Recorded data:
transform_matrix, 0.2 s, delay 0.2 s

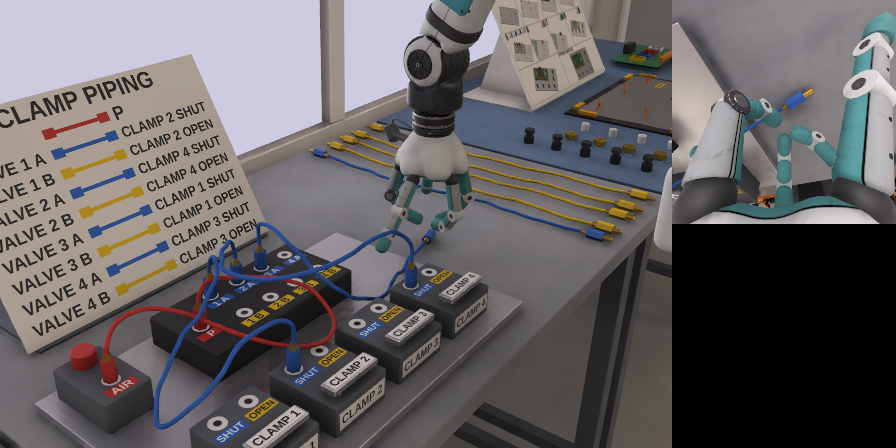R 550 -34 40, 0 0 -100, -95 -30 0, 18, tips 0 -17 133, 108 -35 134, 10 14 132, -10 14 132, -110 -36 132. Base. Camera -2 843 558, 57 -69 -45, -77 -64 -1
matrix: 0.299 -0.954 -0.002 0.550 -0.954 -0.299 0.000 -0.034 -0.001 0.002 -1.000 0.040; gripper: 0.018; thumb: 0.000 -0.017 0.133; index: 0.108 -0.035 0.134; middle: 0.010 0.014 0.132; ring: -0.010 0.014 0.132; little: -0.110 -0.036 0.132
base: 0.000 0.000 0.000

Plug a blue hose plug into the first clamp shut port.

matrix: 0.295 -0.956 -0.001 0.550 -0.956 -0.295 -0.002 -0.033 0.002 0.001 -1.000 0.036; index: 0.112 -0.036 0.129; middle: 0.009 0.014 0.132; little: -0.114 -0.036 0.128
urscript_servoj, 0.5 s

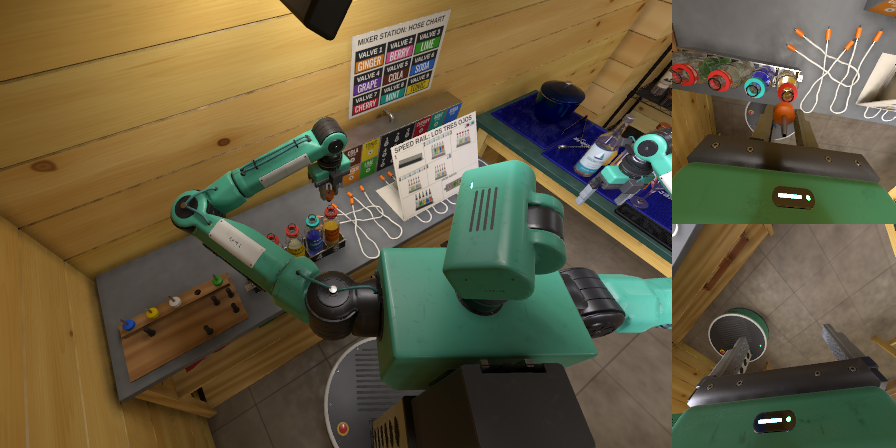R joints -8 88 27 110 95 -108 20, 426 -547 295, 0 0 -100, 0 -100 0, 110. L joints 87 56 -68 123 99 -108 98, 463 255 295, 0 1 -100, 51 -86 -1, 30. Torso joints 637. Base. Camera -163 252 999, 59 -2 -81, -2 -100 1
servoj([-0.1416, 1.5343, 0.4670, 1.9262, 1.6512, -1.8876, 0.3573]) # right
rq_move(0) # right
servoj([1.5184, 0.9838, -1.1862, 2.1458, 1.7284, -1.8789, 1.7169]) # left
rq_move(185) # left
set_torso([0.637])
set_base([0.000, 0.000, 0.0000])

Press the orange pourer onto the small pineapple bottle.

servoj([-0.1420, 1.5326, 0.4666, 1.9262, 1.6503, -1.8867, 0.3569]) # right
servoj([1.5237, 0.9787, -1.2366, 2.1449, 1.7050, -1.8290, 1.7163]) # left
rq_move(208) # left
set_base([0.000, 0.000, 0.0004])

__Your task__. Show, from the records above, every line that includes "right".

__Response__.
servoj([-0.1416, 1.5343, 0.4670, 1.9262, 1.6512, -1.8876, 0.3573]) # right
rq_move(0) # right
servoj([-0.1420, 1.5326, 0.4666, 1.9262, 1.6503, -1.8867, 0.3569]) # right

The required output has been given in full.